Abermals erschien die Nonne.

„Bitte die Güte zu haben und den Burschen ins Spital aufzunehmen, er ist für den Transport unfähig.“

Der rohe Ton, den er uns gegenüber angeschlagen, war verschwunden, fast bittend brachte er sein Verlangen vor.

Auch die Nonne war wie umgewandelt.

„Es ist halt schwer, die Betten sind alle belegt, man weiß nicht, wo man ihn hinstecken soll.“

„Der ist nicht verwöhnt, es wird sich schon ein Plätzchen finden.“

Die Nonne öffnete das Tor, der Polizist suchte die Dokumente und übergab ihr mein Arbeitsbuch.

Während er dasselbe überreichte, riß ihm mein Kollege seine Papiere aus der Hand, machte einige lange Sätze und verschwand in dem nahen Walde.

„Verfluchte Bestie!“ schrie der Polizist auf. Von einer Verfolgung stand er ab, da ihm der Wald wahrscheinlich zu gefährlich schien. Fluchend stampfte er der Stadt zu, während ich, gestützt auf den Arm der Nonne, über den knirschenden Kies hinkte.

Ich betrat eine große, niedrige Stube, aus der mir eine schlechte Luft entgegenschlug. Die kleien vergitterten Fenster in den dicken Mauern sahen aus wie Schißscharten.

In diesem Raume waren die Kranken und die Armenhäusler gemeinsam untergebracht.

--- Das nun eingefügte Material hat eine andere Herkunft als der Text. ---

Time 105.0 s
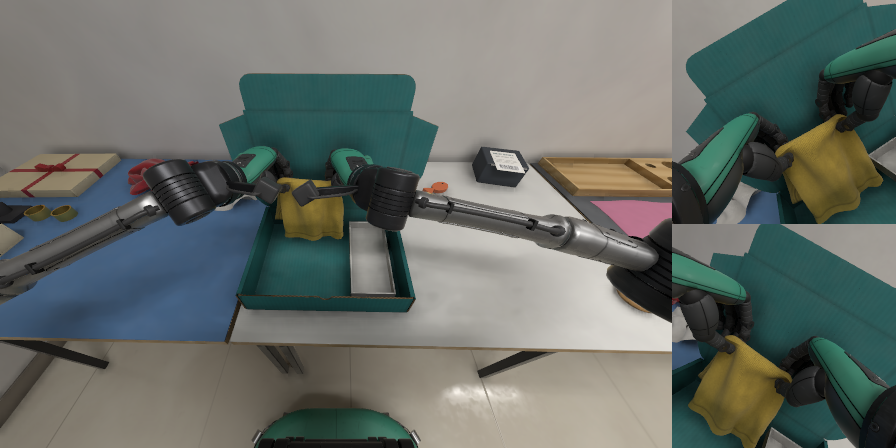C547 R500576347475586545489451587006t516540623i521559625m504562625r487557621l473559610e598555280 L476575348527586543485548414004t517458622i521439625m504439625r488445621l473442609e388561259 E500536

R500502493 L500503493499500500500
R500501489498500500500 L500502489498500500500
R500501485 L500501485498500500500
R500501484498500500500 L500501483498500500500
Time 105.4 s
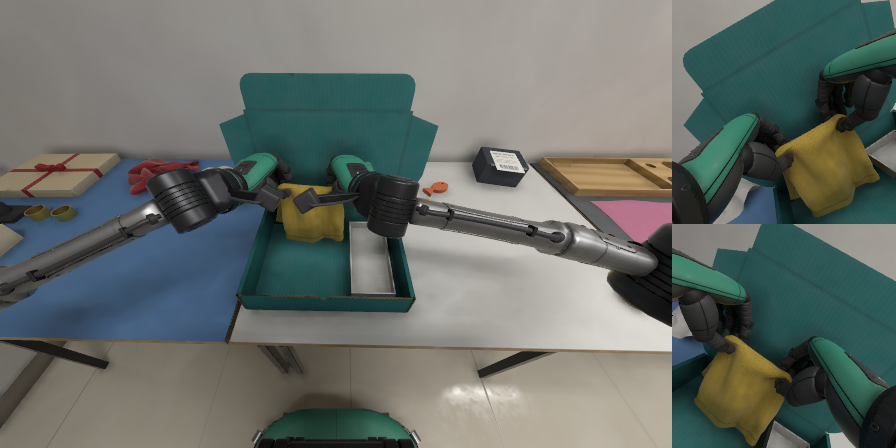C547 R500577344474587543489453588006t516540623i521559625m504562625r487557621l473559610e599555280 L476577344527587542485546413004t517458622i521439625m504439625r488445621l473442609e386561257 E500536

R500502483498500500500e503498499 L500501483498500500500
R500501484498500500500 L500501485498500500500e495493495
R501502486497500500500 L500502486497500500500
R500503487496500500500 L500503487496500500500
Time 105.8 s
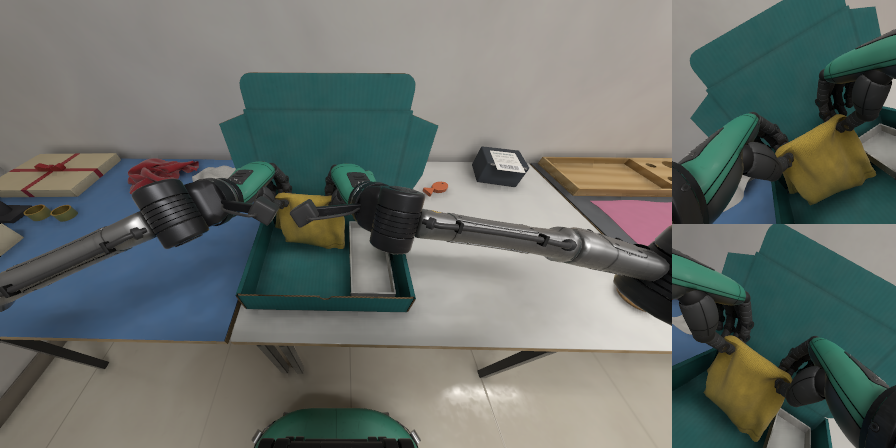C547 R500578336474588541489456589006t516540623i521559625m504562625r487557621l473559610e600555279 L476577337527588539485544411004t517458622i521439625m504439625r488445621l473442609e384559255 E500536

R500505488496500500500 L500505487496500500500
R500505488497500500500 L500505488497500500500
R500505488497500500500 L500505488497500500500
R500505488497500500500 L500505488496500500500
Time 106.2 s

Einige alte, halbblinde Frauen mit furchigen Gesichtern saßen in den Winkeln herum und starrten mich beim Eintritt finster an. Sie kamen mir wie Eulen vor, die in einer Ruine hausten und sich vor dem Tageslichte scheu in die dunkelsten Ecken verkrochen. Einge Kranke stöhnten von Zeit zu Zeit schmerzlich auf, andere wurden von einem schweren, hohlen Husten arg durchschüttelt.